Siz bu satırları okurken biz Sayın Cumhurbaşkanımızla bu gezide
olacağız. Türkiye’nin PKK, DAEŞ ve DHKP-C’ye karşı başlattığı geniş
çaplı operasyonların dumanı tüterken Cumhurbaşkanı’nın planlı
gezisini ertelememesi Türkiye Cumhuriyeti Devletinin krizi
yönetebildiğini, ne yapacağının belli olduğunu, bir sürpriz
beklenmediğini gösteriyor. Bu aslında Sayın Erdoğan’ın yönetim
tarzına da uygun bir davranış biçimi. Başkalarının
gündemimizi-programımızı belirlemesine izin vermemesi iyi bir
şey.
Çözüm sürecinin sağladığı atmosferden istifade ederek şehirlere
rahat rahat yerleşen PKK, tüm gücüyle askerimize-polisimize, kamu
kurumlarına ve yatırımlara saldırıyor.
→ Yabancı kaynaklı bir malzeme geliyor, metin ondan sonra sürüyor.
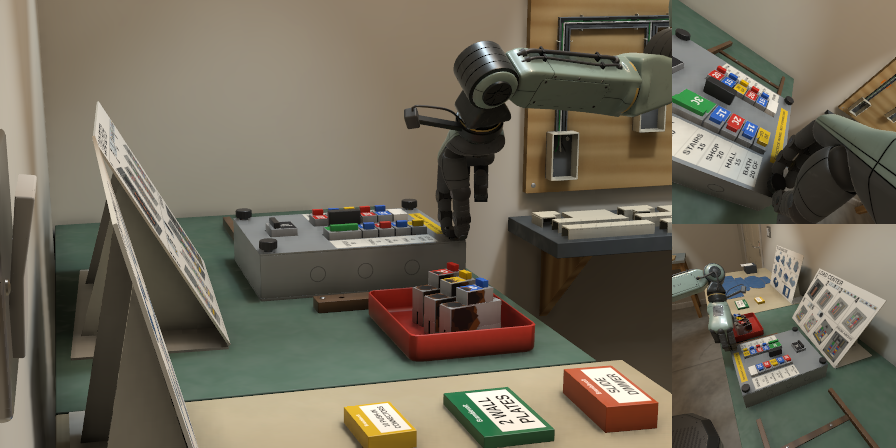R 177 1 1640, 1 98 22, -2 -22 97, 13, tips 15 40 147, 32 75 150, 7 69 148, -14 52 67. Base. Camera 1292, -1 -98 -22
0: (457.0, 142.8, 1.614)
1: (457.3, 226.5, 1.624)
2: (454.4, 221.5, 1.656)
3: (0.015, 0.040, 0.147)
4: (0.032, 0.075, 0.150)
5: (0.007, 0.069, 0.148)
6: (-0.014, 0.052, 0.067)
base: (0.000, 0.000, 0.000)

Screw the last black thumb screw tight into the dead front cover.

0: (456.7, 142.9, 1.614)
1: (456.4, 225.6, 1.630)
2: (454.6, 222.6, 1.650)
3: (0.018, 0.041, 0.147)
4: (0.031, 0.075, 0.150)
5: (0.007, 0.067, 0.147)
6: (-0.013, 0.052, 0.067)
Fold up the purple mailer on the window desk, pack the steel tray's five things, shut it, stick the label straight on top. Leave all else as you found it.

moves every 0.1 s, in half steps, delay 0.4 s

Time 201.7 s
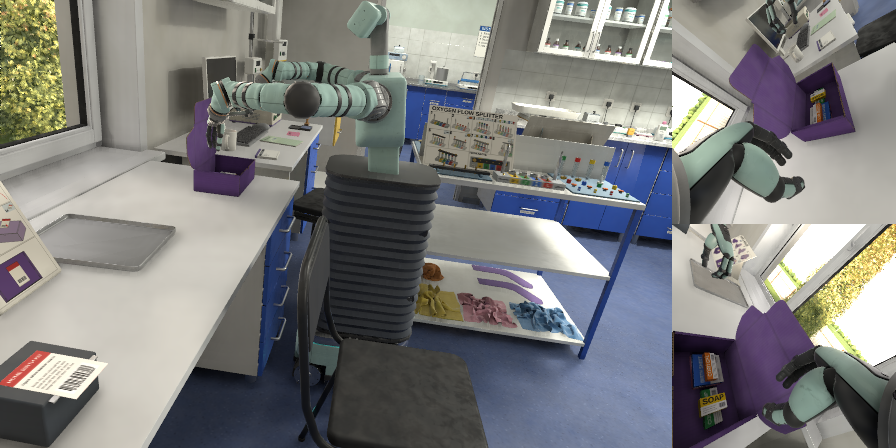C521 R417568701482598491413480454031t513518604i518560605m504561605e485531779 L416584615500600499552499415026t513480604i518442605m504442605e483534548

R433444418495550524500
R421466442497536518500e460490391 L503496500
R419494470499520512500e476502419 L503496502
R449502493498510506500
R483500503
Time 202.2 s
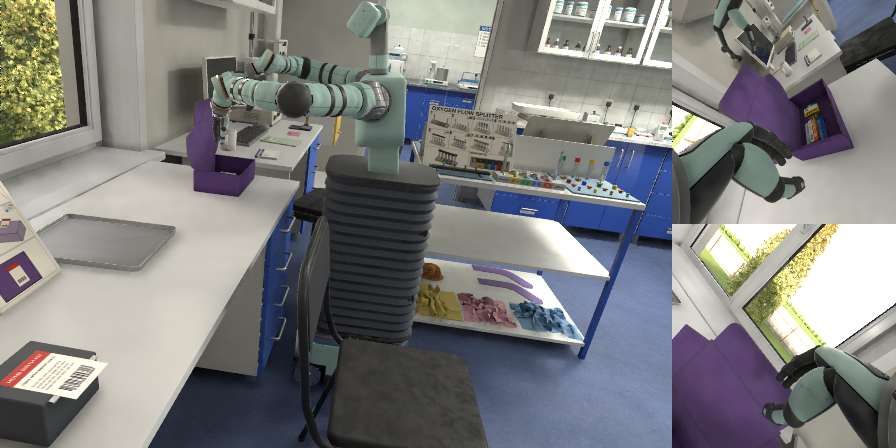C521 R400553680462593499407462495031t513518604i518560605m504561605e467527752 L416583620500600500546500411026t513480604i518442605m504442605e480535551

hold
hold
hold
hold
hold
Doğu ve Güneydoğu
bölgelerimizde, kısmen de İstanbul’un bazı semtlerinde bütün
güçlerini kullanarak kamu otoritesine karşı geliyor. Akıllarınca
silaha-şiddete başvurup devleti dize getirecekler. Şehitler
veriyoruz, bu şekilde kudurmaya devam ederlerse korkarım ki şehit
vermeye de devam edeceğiz. Bir taraftan ‘çözüm, barış,
demokratikleşme’ diyenlerin diğer yandan PKK’nın silahlı
unsurlarını yurt içinde tutarak bugünler için hazırlık
yaptıklarını, dağdaki silahlı eşkıyalarını yerleşim yerlerine
taşıdıklarını görüyoruz. TSK, inlerine bomba yağdırmaya, terör
baronlarının rahatı kaçmaya başlayınca yurt sathında bulundukları
her imkânı kullanarak askerimize-polisimize saldırıyorlar. Yeni
şehitlerimiz var. Başımız sağ olsun. Şifa dağıtan hastanelerden
ambulanslara kadar her yere saldırıyorlar. Köşeye sıkıştıkça da
saldırmaya devam edecekler. Türkiye’yi âdeta geniş kapsamlı bir
sınır ötesi kara harekâtına zorluyorlar.